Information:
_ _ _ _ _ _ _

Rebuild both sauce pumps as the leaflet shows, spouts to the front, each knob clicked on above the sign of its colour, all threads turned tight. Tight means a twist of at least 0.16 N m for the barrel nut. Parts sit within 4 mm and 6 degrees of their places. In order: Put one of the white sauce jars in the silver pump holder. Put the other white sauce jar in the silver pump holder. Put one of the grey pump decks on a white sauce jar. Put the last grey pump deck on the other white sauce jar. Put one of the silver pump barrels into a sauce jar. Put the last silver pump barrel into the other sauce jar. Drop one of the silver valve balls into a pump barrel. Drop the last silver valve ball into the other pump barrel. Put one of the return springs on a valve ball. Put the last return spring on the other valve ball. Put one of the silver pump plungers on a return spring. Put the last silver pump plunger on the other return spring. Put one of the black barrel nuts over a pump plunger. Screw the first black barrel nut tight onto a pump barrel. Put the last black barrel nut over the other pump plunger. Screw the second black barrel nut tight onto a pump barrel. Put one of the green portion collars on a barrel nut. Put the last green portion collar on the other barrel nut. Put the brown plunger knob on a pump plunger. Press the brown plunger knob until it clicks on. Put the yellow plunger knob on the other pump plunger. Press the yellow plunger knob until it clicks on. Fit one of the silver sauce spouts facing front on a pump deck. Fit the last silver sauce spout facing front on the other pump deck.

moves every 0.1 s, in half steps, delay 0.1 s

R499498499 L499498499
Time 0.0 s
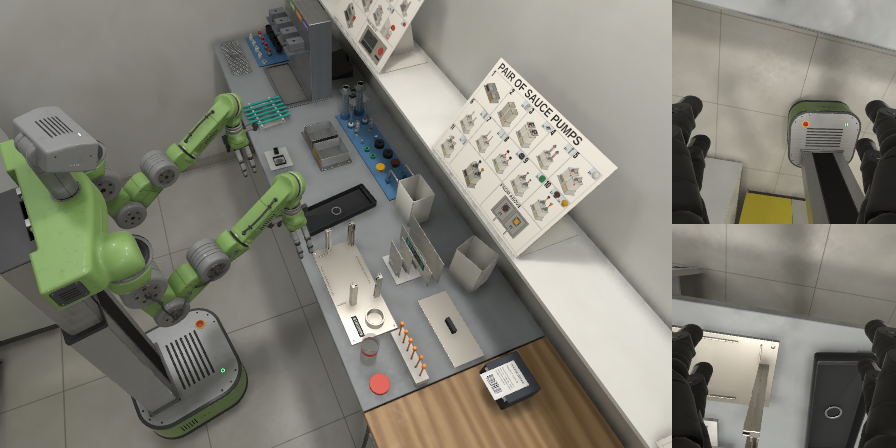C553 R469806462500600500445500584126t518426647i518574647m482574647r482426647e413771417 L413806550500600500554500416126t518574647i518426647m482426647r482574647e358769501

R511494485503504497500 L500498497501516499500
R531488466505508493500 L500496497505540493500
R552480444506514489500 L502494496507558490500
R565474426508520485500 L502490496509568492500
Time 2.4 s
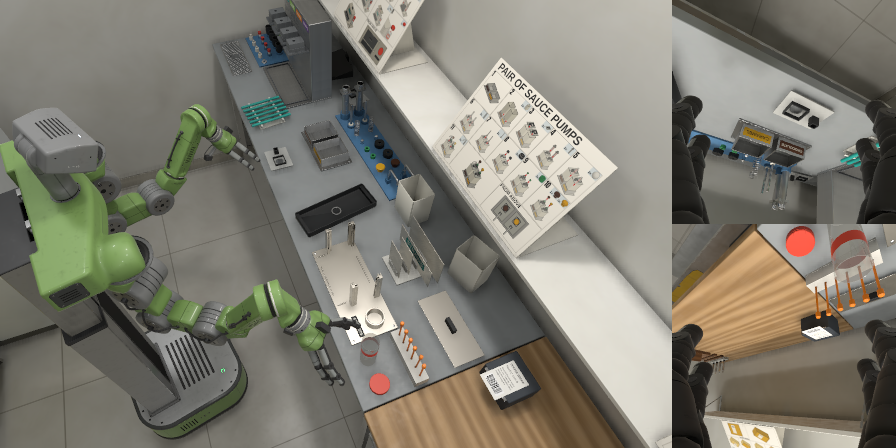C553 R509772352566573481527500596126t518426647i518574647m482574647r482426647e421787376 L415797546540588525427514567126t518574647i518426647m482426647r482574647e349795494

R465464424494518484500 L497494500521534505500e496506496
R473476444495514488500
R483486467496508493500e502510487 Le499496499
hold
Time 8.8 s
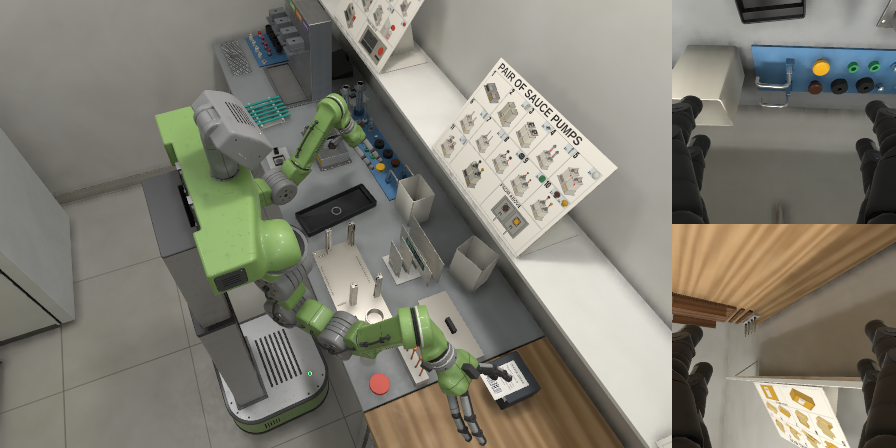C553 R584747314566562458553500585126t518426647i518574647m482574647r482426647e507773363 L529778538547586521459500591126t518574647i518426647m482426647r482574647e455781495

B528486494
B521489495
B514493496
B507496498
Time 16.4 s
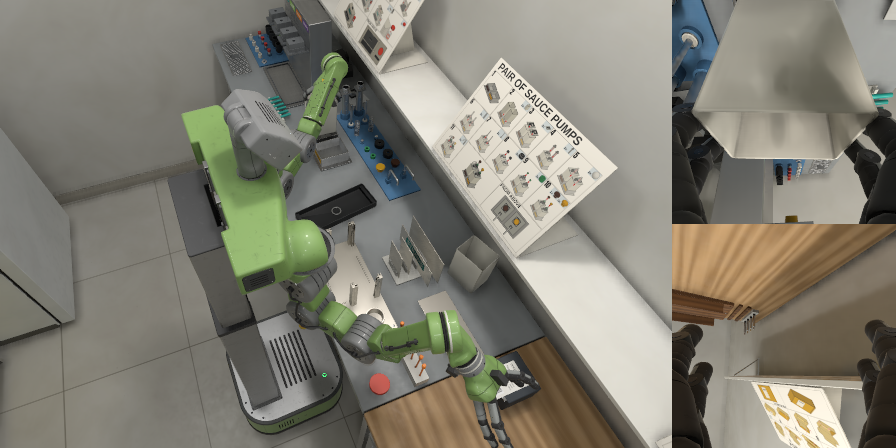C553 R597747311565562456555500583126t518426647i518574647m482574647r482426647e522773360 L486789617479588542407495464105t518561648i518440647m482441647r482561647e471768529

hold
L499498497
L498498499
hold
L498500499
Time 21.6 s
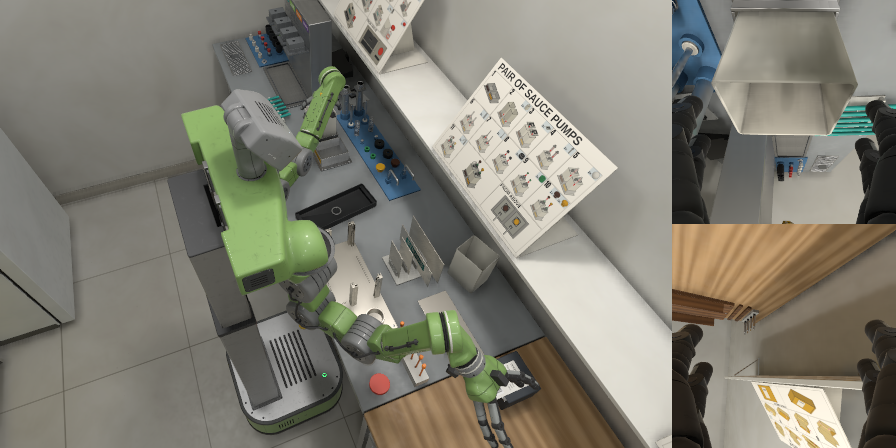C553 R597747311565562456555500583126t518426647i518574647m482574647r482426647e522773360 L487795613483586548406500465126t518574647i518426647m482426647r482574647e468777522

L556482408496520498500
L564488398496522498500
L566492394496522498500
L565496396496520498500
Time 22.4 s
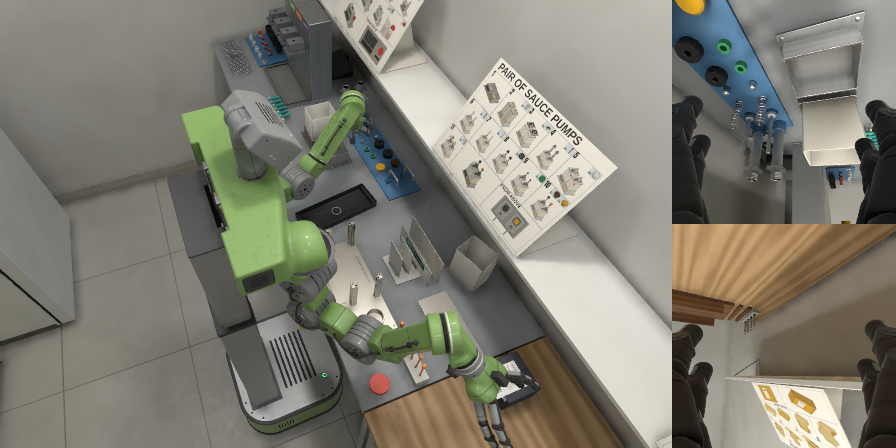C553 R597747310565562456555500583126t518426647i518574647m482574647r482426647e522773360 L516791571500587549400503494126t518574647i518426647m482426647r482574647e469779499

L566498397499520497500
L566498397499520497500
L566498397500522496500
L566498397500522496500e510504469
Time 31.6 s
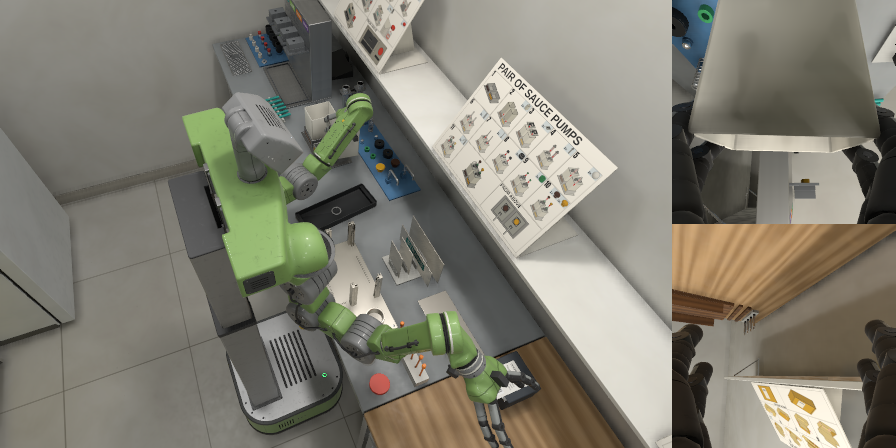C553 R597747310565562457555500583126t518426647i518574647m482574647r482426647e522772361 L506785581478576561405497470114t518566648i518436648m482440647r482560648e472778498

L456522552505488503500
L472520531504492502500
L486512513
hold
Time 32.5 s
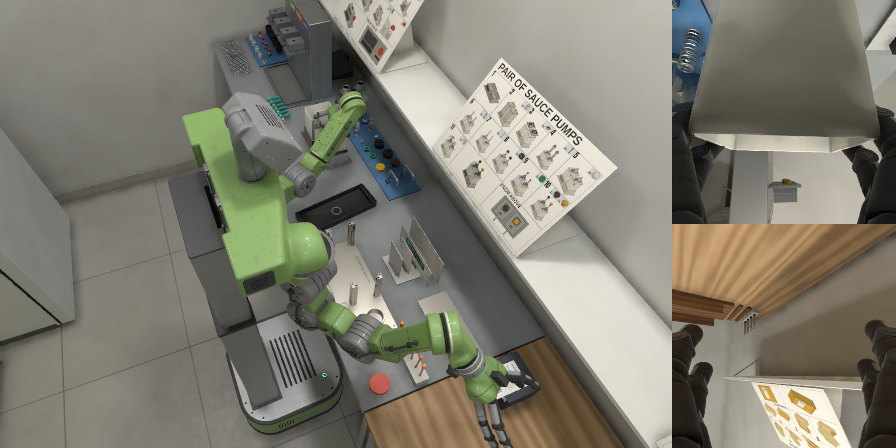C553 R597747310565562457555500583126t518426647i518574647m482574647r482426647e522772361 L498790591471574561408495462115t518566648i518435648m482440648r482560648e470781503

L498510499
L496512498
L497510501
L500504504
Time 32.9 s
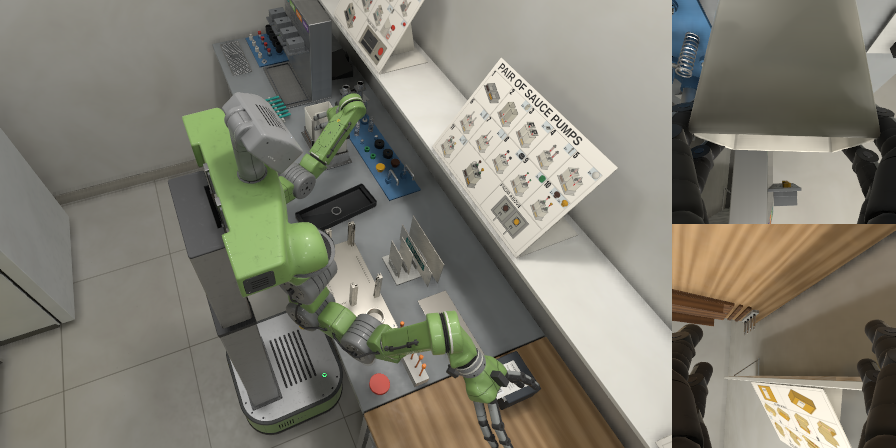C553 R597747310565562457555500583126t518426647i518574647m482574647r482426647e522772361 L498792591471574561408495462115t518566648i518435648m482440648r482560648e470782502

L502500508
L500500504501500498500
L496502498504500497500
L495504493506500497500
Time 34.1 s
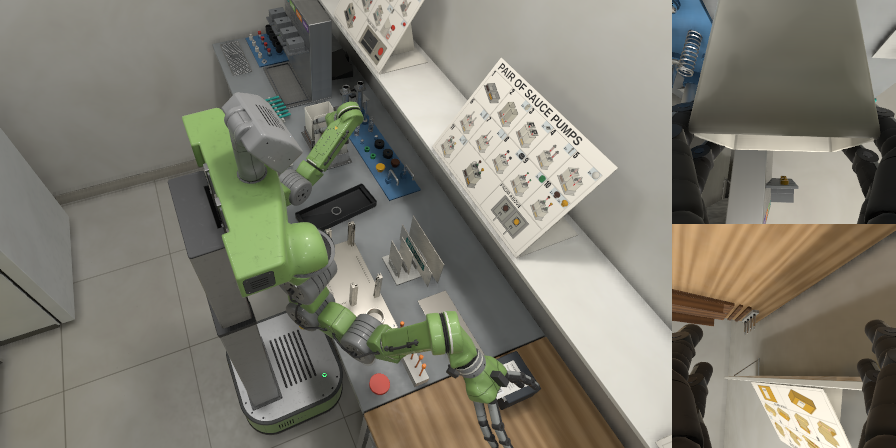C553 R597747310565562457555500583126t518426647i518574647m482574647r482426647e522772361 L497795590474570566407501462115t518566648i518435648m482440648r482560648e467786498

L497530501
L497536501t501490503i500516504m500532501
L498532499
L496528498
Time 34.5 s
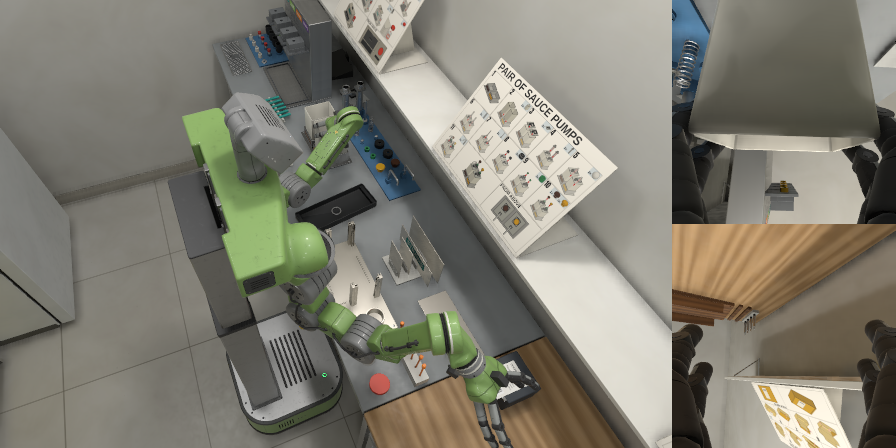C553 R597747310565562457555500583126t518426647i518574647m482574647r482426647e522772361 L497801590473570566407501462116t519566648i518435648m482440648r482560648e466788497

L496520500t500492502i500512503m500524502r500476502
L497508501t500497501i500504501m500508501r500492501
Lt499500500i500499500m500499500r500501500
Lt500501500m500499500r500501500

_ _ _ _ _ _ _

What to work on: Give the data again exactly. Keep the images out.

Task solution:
Rebuild both sauce pumps as the leaflet shows, spouts to the front, each knob clicked on above the sign of its colour, all threads turned tight. Tight means a twist of at least 0.16 N m for the barrel nut. Parts sit within 4 mm and 6 degrees of their places. In order: Put one of the white sauce jars in the silver pump holder. Put the other white sauce jar in the silver pump holder. Put one of the grey pump decks on a white sauce jar. Put the last grey pump deck on the other white sauce jar. Put one of the silver pump barrels into a sauce jar. Put the last silver pump barrel into the other sauce jar. Drop one of the silver valve balls into a pump barrel. Drop the last silver valve ball into the other pump barrel. Put one of the return springs on a valve ball. Put the last return spring on the other valve ball. Put one of the silver pump plungers on a return spring. Put the last silver pump plunger on the other return spring. Put one of the black barrel nuts over a pump plunger. Screw the first black barrel nut tight onto a pump barrel. Put the last black barrel nut over the other pump plunger. Screw the second black barrel nut tight onto a pump barrel. Put one of the green portion collars on a barrel nut. Put the last green portion collar on the other barrel nut. Put the brown plunger knob on a pump plunger. Press the brown plunger knob until it clicks on. Put the yellow plunger knob on the other pump plunger. Press the yellow plunger knob until it clicks on. Fit one of the silver sauce spouts facing front on a pump deck. Fit the last silver sauce spout facing front on the other pump deck.

moves every 0.1 s, in half steps, delay 0.1 s

R499498499 L499498499
Time 0.0 s
C553 R469806462500600500445500584126t518426647i518574647m482574647r482426647e413771417 L413806550500600500554500416126t518574647i518426647m482426647r482574647e358769501

R511494485503504497500 L500498497501516499500
R531488466505508493500 L500496497505540493500
R552480444506514489500 L502494496507558490500
R565474426508520485500 L502490496509568492500
Time 2.4 s
C553 R509772352566573481527500596126t518426647i518574647m482574647r482426647e421787376 L415797546540588525427514567126t518574647i518426647m482426647r482574647e349795494

R465464424494518484500 L497494500521534505500e496506496
R473476444495514488500
R483486467496508493500e502510487 Le499496499
hold
Time 8.8 s
C553 R584747314566562458553500585126t518426647i518574647m482574647r482426647e507773363 L529778538547586521459500591126t518574647i518426647m482426647r482574647e455781495

B528486494
B521489495
B514493496
B507496498
Time 16.4 s
C553 R597747311565562456555500583126t518426647i518574647m482574647r482426647e522773360 L486789617479588542407495464105t518561648i518440647m482441647r482561647e471768529

hold
L499498497
L498498499
hold
L498500499
Time 21.6 s
C553 R597747311565562456555500583126t518426647i518574647m482574647r482426647e522773360 L487795613483586548406500465126t518574647i518426647m482426647r482574647e468777522

L556482408496520498500
L564488398496522498500
L566492394496522498500
L565496396496520498500
Time 22.4 s
C553 R597747310565562456555500583126t518426647i518574647m482574647r482426647e522773360 L516791571500587549400503494126t518574647i518426647m482426647r482574647e469779499

L566498397499520497500
L566498397499520497500
L566498397500522496500
L566498397500522496500e510504469
Time 31.6 s
C553 R597747310565562457555500583126t518426647i518574647m482574647r482426647e522772361 L506785581478576561405497470114t518566648i518436648m482440647r482560648e472778498

L456522552505488503500
L472520531504492502500
L486512513
hold
Time 32.5 s
C553 R597747310565562457555500583126t518426647i518574647m482574647r482426647e522772361 L498790591471574561408495462115t518566648i518435648m482440648r482560648e470781503

L498510499
L496512498
L497510501
L500504504
Time 32.9 s
C553 R597747310565562457555500583126t518426647i518574647m482574647r482426647e522772361 L498792591471574561408495462115t518566648i518435648m482440648r482560648e470782502

L502500508
L500500504501500498500
L496502498504500497500
L495504493506500497500
Time 34.1 s
C553 R597747310565562457555500583126t518426647i518574647m482574647r482426647e522772361 L497795590474570566407501462115t518566648i518435648m482440648r482560648e467786498

L497530501
L497536501t501490503i500516504m500532501
L498532499
L496528498
Time 34.5 s
C553 R597747310565562457555500583126t518426647i518574647m482574647r482426647e522772361 L497801590473570566407501462116t519566648i518435648m482440648r482560648e466788497

L496520500t500492502i500512503m500524502r500476502
L497508501t500497501i500504501m500508501r500492501
Lt499500500i500499500m500499500r500501500
Lt500501500m500499500r500501500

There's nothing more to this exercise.